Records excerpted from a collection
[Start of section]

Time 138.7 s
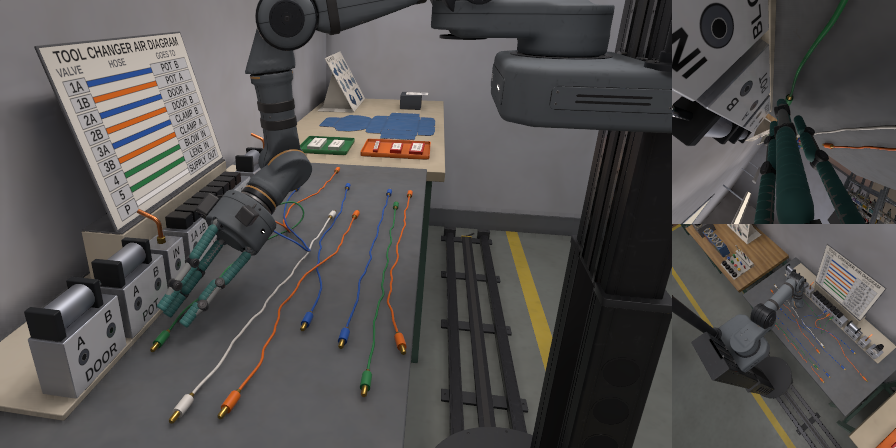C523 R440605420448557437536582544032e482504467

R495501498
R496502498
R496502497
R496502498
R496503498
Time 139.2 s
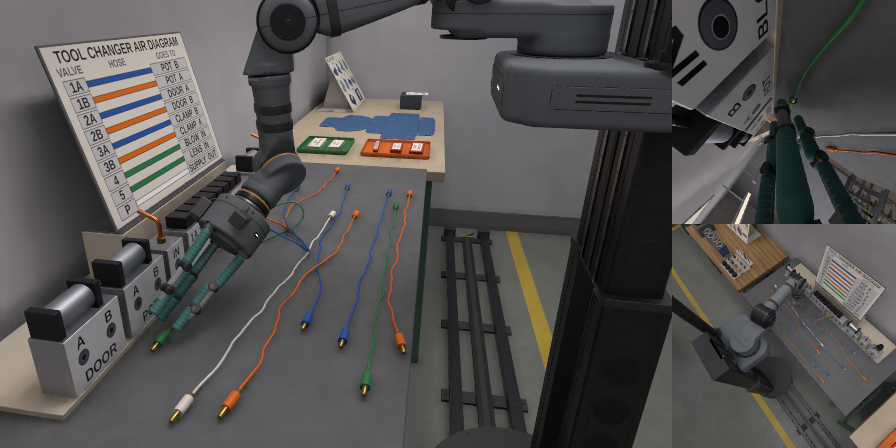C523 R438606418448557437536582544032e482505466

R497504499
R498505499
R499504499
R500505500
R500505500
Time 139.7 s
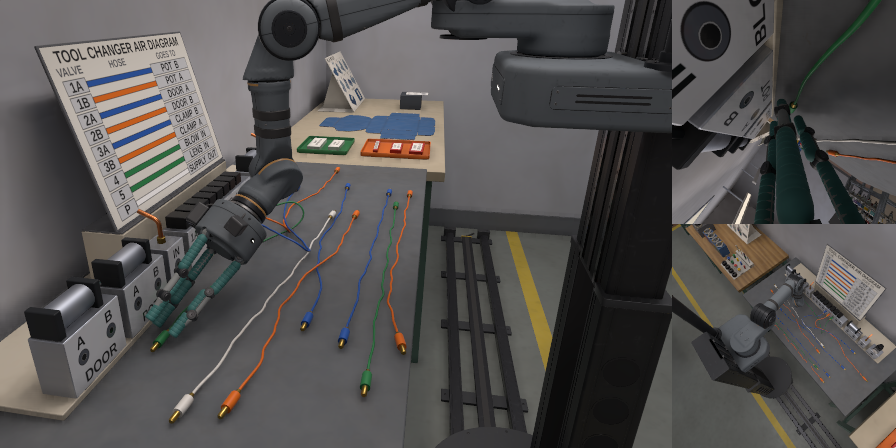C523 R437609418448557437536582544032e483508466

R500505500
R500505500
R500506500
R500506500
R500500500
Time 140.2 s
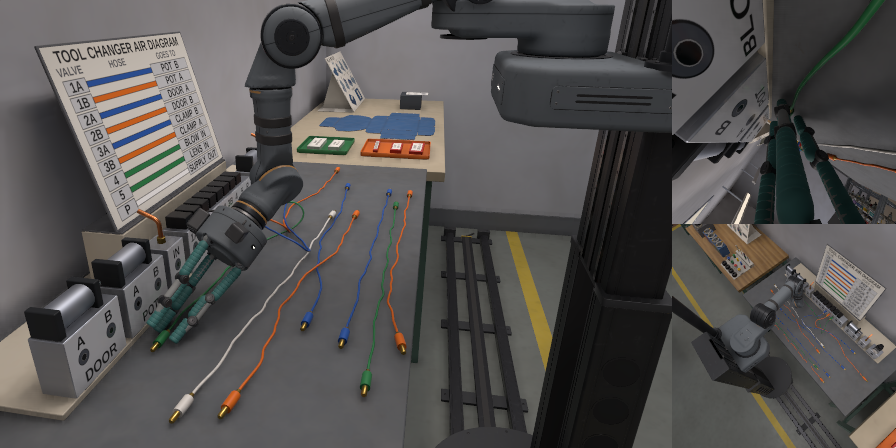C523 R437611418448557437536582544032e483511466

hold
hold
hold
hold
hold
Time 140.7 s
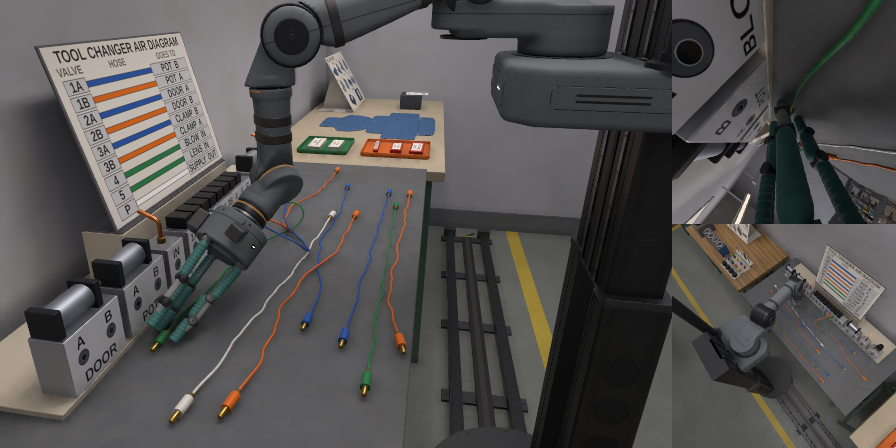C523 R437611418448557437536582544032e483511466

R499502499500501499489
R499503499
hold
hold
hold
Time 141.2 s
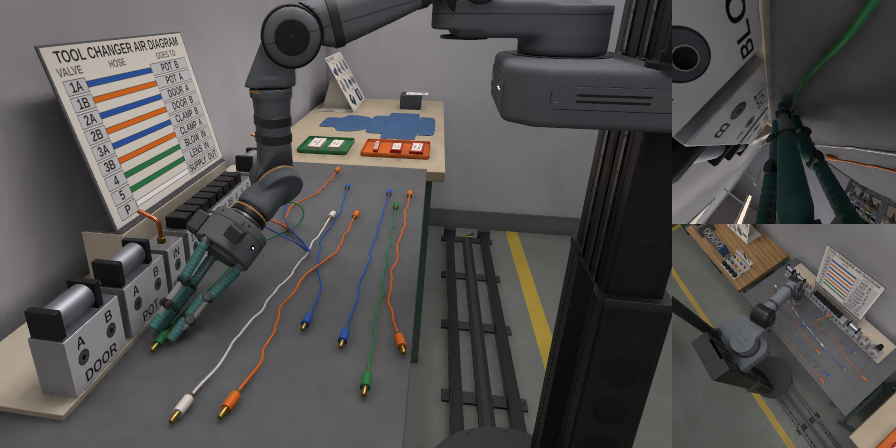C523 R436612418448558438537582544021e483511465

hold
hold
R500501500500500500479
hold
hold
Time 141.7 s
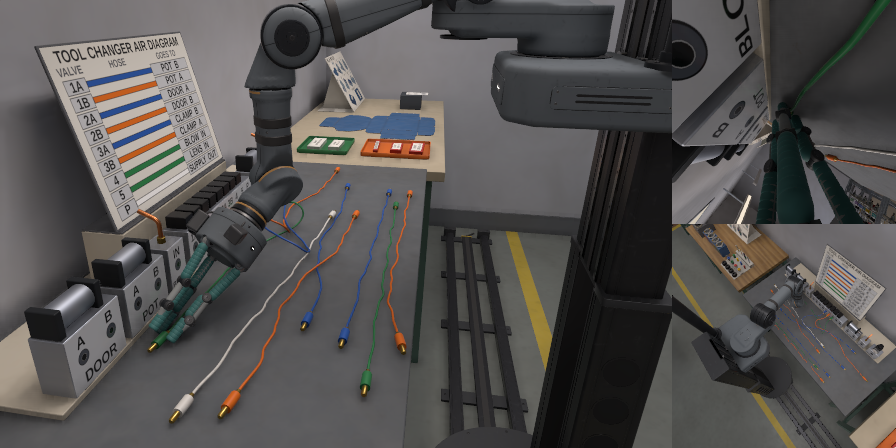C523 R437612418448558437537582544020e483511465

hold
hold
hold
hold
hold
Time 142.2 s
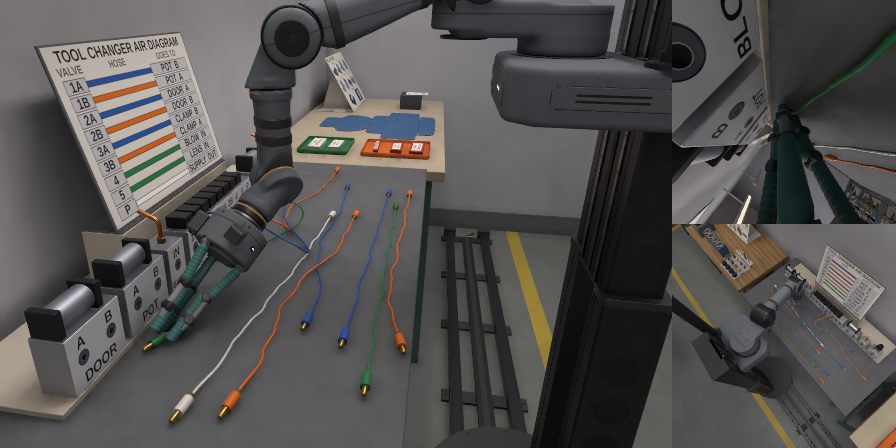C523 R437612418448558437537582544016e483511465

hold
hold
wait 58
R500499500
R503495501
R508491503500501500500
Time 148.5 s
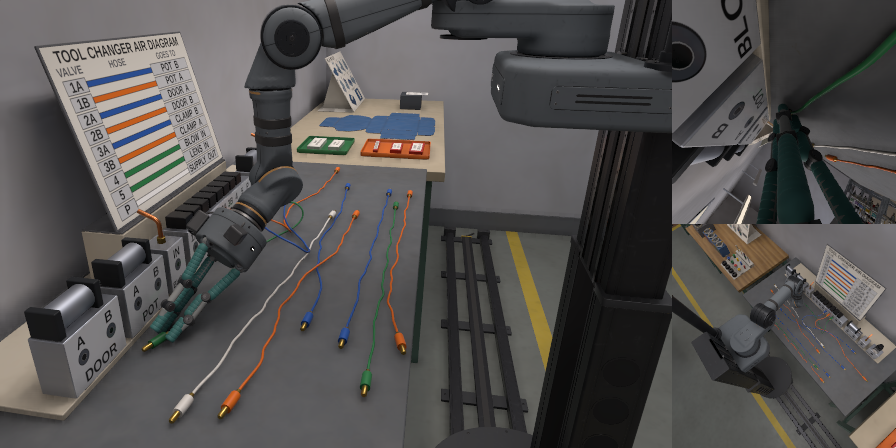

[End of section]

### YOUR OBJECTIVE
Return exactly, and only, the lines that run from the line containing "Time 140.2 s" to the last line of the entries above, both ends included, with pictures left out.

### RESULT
Time 140.2 s
C523 R437611418448557437536582544032e483511466

hold
hold
hold
hold
hold
Time 140.7 s
C523 R437611418448557437536582544032e483511466

R499502499500501499489
R499503499
hold
hold
hold
Time 141.2 s
C523 R436612418448558438537582544021e483511465

hold
hold
R500501500500500500479
hold
hold
Time 141.7 s
C523 R437612418448558437537582544020e483511465

hold
hold
hold
hold
hold
Time 142.2 s
C523 R437612418448558437537582544016e483511465

hold
hold
wait 58
R500499500
R503495501
R508491503500501500500
Time 148.5 s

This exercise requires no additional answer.